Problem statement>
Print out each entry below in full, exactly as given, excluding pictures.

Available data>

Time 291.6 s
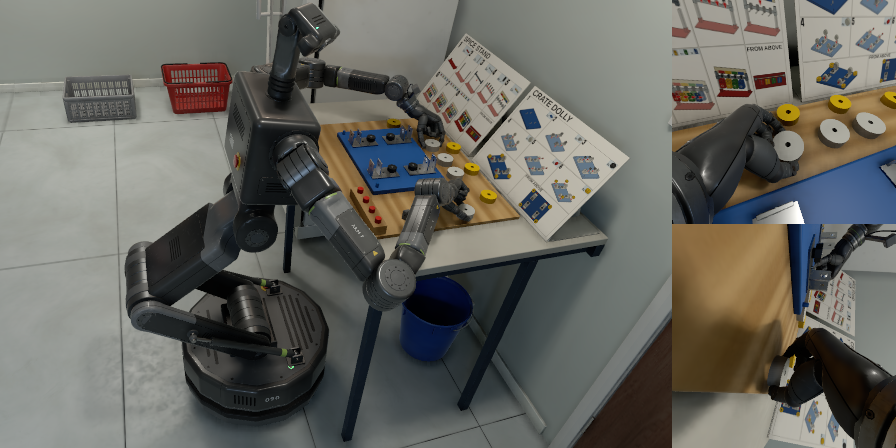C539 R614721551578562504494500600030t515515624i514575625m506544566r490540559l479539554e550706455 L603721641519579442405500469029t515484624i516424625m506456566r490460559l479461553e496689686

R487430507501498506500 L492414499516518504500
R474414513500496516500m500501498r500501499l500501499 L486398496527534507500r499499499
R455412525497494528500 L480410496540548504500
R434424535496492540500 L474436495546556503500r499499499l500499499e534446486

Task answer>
Time 291.6 s
C539 R614721551578562504494500600030t515515624i514575625m506544566r490540559l479539554e550706455 L603721641519579442405500469029t515484624i516424625m506456566r490460559l479461553e496689686

R487430507501498506500 L492414499516518504500
R474414513500496516500m500501498r500501499l500501499 L486398496527534507500r499499499
R455412525497494528500 L480410496540548504500
R434424535496492540500 L474436495546556503500r499499499l500499499e534446486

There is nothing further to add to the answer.